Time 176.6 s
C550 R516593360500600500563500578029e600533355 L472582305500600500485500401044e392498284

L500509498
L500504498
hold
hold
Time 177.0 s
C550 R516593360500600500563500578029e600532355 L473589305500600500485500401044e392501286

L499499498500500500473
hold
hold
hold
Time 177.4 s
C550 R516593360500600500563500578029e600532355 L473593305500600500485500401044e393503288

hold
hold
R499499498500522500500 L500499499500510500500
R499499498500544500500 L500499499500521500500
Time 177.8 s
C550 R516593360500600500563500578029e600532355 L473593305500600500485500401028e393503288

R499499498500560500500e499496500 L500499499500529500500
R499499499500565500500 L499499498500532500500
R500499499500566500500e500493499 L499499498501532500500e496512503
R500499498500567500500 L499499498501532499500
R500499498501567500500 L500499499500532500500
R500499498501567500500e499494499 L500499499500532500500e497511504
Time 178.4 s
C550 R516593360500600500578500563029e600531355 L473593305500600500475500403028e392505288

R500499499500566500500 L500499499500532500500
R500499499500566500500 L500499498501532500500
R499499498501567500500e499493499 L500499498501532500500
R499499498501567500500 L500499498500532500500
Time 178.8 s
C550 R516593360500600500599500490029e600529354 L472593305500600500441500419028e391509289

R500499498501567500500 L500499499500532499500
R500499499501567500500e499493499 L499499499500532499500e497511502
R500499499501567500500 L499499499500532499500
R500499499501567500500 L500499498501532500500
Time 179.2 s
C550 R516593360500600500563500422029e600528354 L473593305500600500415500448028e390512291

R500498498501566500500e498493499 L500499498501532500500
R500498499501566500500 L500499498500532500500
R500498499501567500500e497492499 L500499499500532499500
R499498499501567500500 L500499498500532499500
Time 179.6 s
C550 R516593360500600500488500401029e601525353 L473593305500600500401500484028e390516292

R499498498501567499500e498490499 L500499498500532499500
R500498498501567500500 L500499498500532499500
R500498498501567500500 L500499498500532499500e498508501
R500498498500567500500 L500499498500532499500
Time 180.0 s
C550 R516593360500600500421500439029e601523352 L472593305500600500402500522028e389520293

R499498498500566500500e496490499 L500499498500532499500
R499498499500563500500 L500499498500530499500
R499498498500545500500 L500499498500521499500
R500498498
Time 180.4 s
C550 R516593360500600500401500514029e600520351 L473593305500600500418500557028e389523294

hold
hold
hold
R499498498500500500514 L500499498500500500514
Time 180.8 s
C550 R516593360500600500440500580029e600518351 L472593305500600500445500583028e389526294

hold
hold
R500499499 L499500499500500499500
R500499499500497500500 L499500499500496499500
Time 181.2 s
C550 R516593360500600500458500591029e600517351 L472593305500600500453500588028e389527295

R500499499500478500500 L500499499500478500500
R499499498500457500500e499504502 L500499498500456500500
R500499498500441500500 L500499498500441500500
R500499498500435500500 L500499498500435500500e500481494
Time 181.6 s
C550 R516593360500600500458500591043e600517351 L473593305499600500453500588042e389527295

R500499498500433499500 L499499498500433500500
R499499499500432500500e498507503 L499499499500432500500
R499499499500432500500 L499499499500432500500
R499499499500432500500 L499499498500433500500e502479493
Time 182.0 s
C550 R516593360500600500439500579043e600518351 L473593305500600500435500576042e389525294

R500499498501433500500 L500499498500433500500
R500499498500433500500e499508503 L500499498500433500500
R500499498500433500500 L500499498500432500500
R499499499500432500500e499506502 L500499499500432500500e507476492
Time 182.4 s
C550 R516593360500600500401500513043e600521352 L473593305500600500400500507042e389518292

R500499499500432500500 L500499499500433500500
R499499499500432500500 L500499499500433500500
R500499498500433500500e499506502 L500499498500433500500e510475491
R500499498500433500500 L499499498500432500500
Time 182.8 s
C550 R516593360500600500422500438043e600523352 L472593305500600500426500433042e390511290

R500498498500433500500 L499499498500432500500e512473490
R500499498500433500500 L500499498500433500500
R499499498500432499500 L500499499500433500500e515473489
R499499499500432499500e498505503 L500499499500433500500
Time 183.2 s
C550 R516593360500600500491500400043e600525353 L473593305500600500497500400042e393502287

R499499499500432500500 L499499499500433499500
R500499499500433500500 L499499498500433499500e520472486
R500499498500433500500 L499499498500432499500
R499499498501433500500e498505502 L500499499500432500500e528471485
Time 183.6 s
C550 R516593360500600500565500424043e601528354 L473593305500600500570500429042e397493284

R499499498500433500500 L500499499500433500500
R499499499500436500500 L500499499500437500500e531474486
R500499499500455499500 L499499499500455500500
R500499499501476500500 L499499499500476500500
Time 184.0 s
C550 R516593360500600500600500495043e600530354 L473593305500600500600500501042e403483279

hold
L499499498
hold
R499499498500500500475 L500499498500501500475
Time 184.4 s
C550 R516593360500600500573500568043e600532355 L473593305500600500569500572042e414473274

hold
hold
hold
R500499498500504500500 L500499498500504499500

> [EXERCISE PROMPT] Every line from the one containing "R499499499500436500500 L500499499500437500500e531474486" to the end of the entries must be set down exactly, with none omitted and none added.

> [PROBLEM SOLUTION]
R499499499500436500500 L500499499500437500500e531474486
R500499499500455499500 L499499499500455500500
R500499499501476500500 L499499499500476500500
Time 184.0 s
C550 R516593360500600500600500495043e600530354 L473593305500600500600500501042e403483279

hold
L499499498
hold
R499499498500500500475 L500499498500501500475
Time 184.4 s
C550 R516593360500600500573500568043e600532355 L473593305500600500569500572042e414473274

hold
hold
hold
R500499498500504500500 L500499498500504499500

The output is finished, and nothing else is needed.